Al Franken announces intention to resign from Senate over sexual misconduct allegations

Sen. Al Franken, D-Minn., announced his plans to resign following a series of allegations from women accusing him of sexual harassment and misconduct.

Franken said that while he believes an ethics committee investigation would find him innocent, he didn’t feel he could continue to serve and would be stepping down in the coming weeks. He contended that some of the allegations were not true and others he remembered differently.

“This decision is not about me,” Franken said Thursday. “It is about the people of Minnesota.”

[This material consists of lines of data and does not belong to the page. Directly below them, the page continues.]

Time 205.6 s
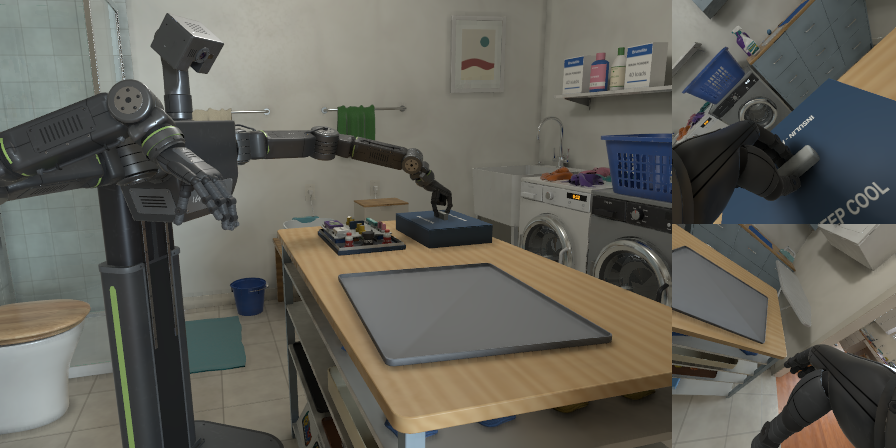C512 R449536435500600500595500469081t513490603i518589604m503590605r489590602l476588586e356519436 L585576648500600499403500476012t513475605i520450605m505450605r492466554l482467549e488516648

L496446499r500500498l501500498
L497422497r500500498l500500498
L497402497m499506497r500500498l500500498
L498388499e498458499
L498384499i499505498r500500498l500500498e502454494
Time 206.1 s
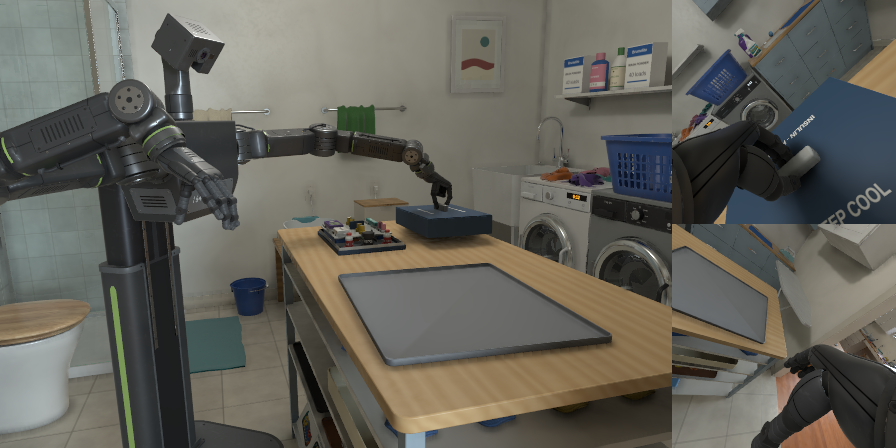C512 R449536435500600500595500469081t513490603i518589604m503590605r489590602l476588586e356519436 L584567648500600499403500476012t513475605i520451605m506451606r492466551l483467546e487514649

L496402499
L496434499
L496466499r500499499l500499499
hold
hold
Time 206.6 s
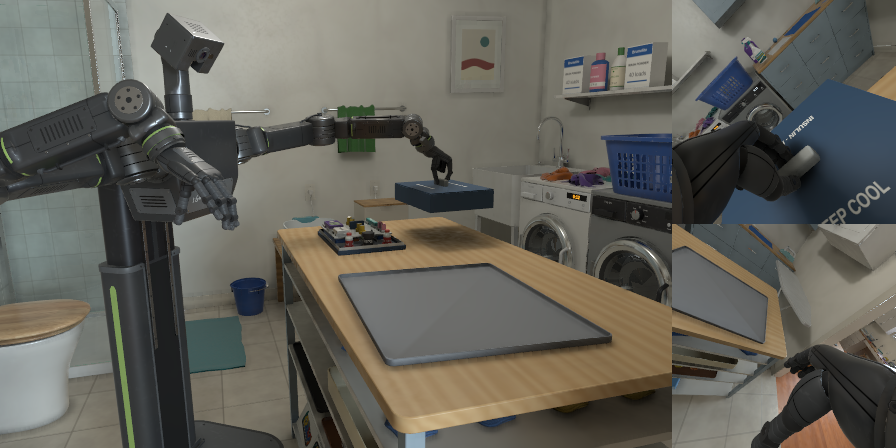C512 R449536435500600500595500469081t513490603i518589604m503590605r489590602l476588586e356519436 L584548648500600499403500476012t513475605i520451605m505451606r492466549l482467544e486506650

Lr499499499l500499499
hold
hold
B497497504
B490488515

Sen. Claire McCaskill, D-Mo. — one of the first lawmakers to ask Franken to resign — took her glasses off and wiped tears from her eyes several times during his speech. More than a dozen Democratic lawmakers, including McCaskill, hugged Franken at the conclusion of his address. Jeff Flake, R-Ariz., was the only Republican senator on the floor during the announcement, which included a shot at the GOP.

“There is some irony that I am leaving while a man who bragged on tape about his history of sexual assault sits in the Oval Office, and a man who preyed on young girls runs for Senate with the full support of his party,” said Franken, referencing President Trump and Alabama Senate candidate Roy Moore.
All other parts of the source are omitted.